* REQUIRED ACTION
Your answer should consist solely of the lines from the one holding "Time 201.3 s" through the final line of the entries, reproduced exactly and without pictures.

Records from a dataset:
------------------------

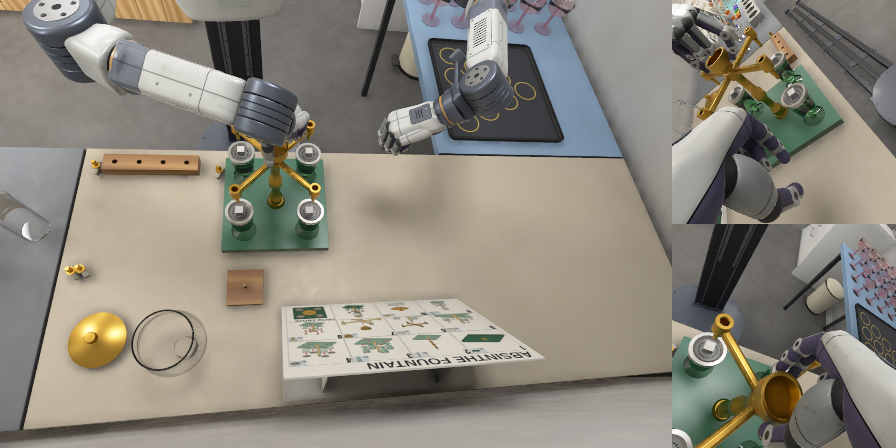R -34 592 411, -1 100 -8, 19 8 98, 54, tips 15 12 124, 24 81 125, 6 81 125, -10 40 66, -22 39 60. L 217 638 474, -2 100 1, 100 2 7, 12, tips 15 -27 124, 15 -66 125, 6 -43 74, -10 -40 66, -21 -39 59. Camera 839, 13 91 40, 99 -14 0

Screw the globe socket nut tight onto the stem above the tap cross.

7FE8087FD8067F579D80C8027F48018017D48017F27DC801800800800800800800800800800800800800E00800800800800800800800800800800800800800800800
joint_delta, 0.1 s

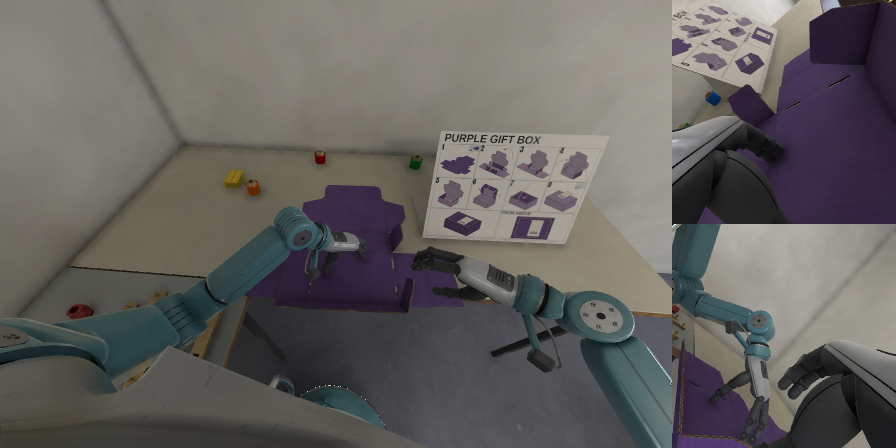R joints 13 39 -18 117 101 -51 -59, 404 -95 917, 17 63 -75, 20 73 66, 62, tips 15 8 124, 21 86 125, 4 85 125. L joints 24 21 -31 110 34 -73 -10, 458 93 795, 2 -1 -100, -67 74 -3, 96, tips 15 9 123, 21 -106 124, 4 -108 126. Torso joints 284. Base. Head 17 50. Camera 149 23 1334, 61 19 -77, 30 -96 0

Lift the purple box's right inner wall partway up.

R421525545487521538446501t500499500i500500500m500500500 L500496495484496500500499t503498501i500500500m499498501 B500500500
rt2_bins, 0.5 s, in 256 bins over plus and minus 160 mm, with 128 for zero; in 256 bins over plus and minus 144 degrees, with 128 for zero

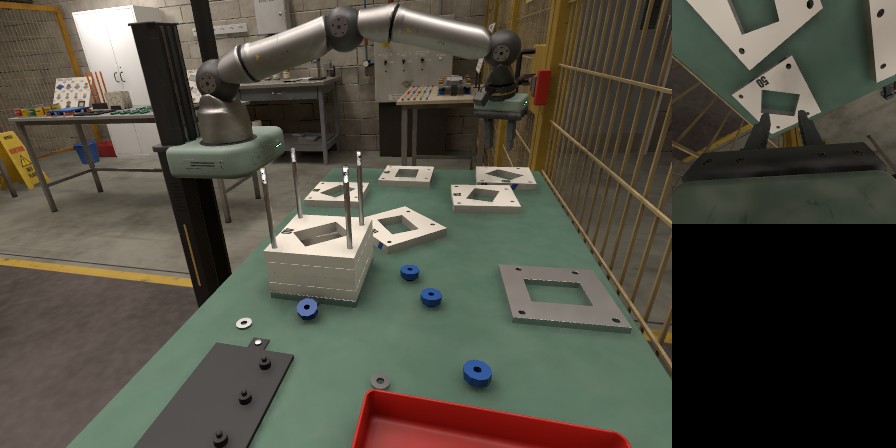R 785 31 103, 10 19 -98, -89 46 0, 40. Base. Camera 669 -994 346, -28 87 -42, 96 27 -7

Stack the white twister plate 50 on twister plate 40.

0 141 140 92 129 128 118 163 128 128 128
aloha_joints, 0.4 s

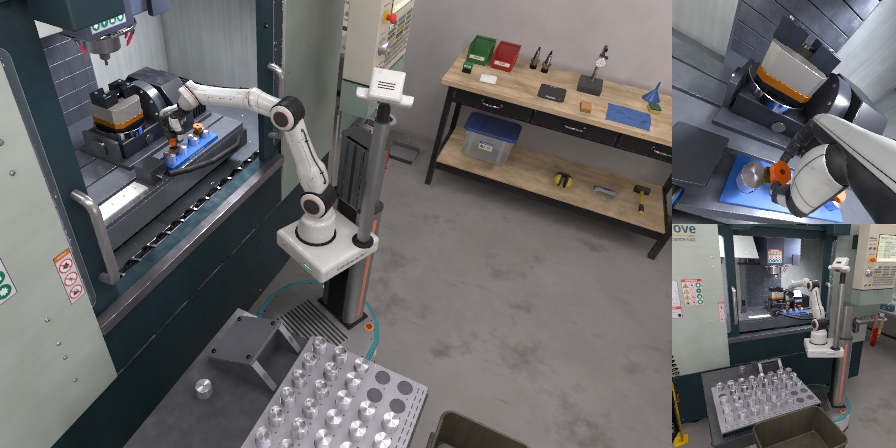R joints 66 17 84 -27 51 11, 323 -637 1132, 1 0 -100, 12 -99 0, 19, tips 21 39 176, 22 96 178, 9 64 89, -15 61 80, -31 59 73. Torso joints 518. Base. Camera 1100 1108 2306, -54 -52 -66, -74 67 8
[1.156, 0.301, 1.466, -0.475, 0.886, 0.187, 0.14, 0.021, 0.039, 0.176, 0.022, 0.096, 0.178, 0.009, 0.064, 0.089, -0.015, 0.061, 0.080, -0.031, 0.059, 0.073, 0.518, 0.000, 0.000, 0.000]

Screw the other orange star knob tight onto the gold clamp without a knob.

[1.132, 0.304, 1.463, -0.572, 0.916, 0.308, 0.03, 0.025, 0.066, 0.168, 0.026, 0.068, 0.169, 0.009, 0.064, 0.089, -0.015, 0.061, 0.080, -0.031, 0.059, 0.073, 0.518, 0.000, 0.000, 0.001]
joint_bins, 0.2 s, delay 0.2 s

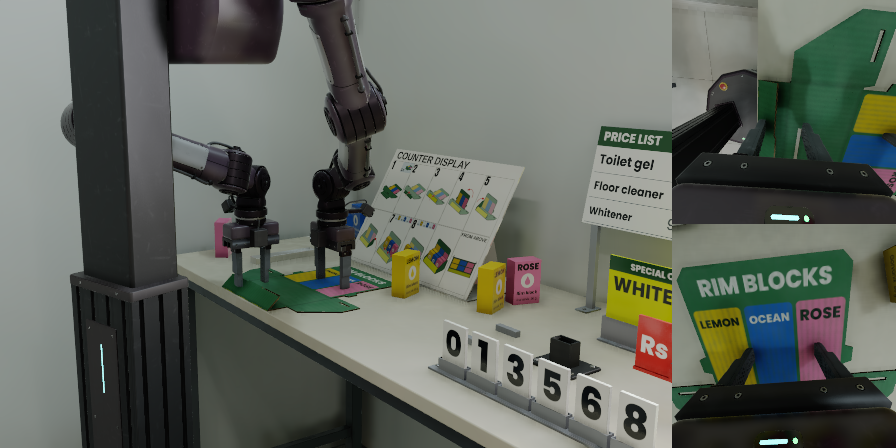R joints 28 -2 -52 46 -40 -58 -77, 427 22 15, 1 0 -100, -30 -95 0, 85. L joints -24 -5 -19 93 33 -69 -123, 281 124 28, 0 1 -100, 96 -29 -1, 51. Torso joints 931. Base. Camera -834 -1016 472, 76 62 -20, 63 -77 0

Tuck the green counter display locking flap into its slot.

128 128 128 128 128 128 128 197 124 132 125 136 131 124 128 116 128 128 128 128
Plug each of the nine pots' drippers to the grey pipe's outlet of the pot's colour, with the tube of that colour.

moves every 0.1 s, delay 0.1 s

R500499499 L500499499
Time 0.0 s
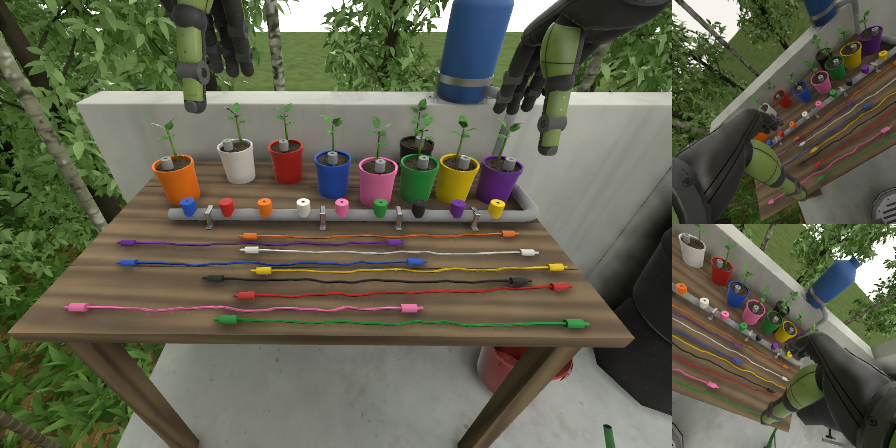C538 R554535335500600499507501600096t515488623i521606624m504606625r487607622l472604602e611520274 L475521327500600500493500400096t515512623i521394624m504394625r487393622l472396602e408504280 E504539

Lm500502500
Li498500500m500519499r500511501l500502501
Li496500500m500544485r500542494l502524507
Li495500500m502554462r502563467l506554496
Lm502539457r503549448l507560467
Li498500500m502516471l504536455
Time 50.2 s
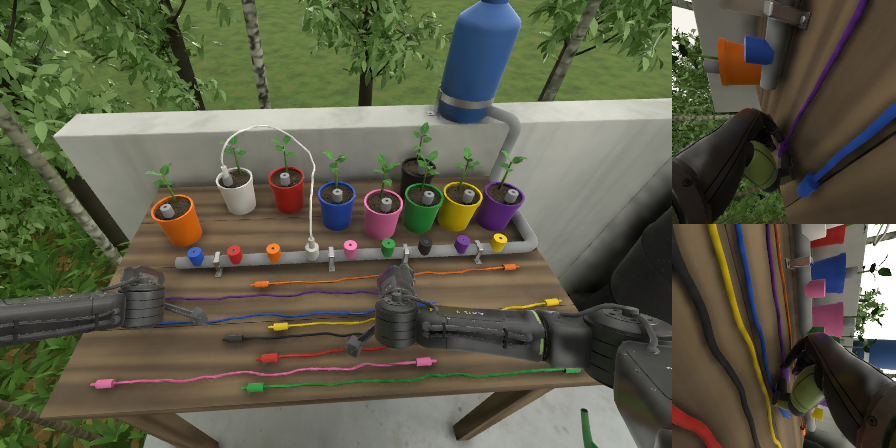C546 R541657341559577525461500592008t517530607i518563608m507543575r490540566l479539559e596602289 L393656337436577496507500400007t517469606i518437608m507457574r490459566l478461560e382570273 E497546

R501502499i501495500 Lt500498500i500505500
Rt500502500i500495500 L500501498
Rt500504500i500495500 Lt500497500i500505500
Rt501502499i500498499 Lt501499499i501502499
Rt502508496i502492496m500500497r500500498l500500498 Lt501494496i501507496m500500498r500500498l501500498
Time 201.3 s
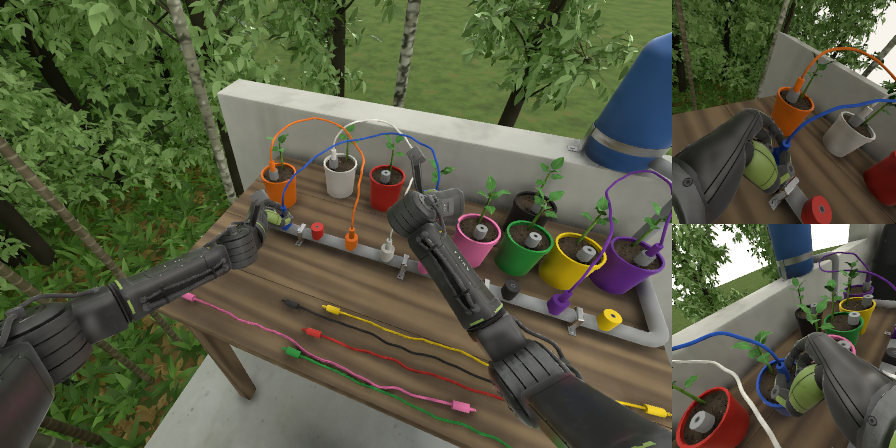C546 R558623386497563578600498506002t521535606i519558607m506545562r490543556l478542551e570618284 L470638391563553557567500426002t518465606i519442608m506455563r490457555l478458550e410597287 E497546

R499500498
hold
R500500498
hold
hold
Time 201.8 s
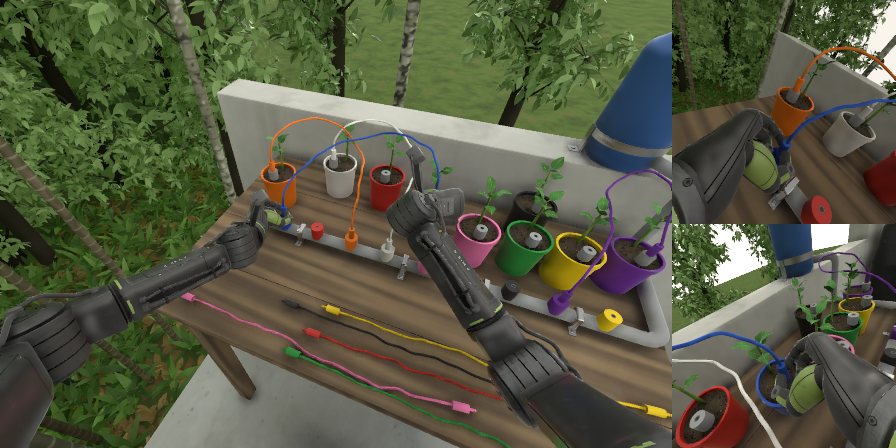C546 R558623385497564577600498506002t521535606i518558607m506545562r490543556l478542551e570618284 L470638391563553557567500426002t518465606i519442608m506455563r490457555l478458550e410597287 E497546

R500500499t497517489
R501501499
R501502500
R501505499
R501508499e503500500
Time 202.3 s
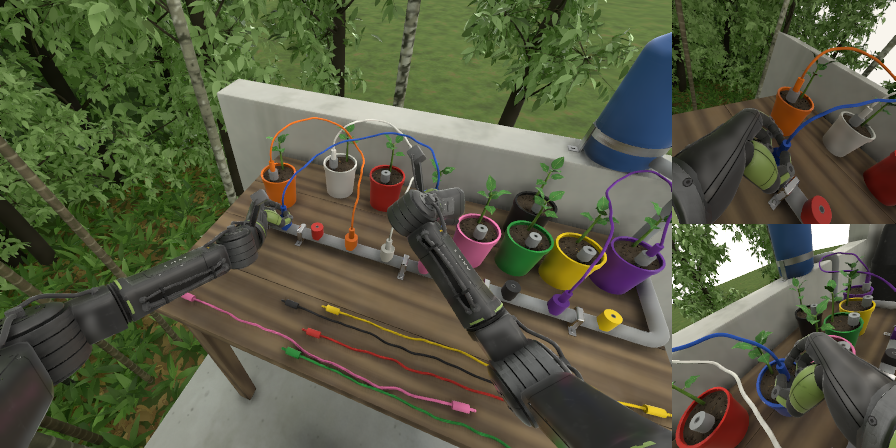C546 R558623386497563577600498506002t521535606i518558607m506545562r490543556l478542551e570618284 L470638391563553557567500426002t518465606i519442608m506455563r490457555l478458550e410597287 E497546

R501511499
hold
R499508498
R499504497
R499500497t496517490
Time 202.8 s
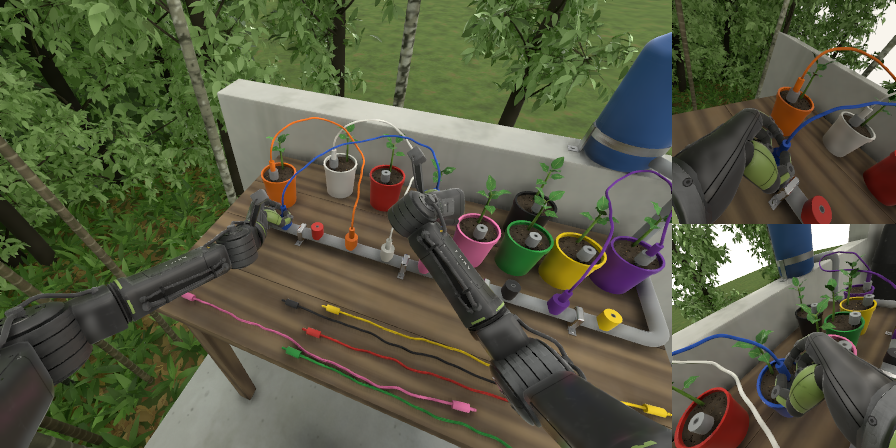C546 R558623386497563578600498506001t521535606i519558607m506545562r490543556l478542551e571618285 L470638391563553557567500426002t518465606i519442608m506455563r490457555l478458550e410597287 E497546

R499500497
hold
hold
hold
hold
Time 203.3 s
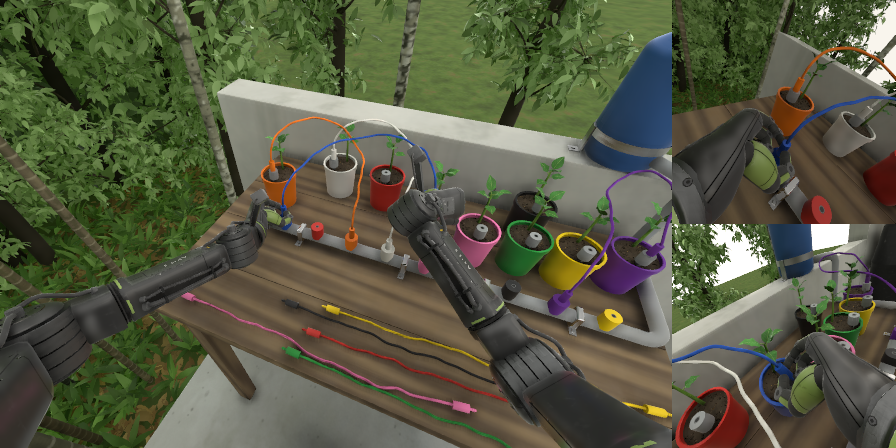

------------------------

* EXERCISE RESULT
Time 201.3 s
C546 R558623386497563578600498506002t521535606i519558607m506545562r490543556l478542551e570618284 L470638391563553557567500426002t518465606i519442608m506455563r490457555l478458550e410597287 E497546

R499500498
hold
R500500498
hold
hold
Time 201.8 s
C546 R558623385497564577600498506002t521535606i518558607m506545562r490543556l478542551e570618284 L470638391563553557567500426002t518465606i519442608m506455563r490457555l478458550e410597287 E497546

R500500499t497517489
R501501499
R501502500
R501505499
R501508499e503500500
Time 202.3 s
C546 R558623386497563577600498506002t521535606i518558607m506545562r490543556l478542551e570618284 L470638391563553557567500426002t518465606i519442608m506455563r490457555l478458550e410597287 E497546

R501511499
hold
R499508498
R499504497
R499500497t496517490
Time 202.8 s
C546 R558623386497563578600498506001t521535606i519558607m506545562r490543556l478542551e571618285 L470638391563553557567500426002t518465606i519442608m506455563r490457555l478458550e410597287 E497546

R499500497
hold
hold
hold
hold
Time 203.3 s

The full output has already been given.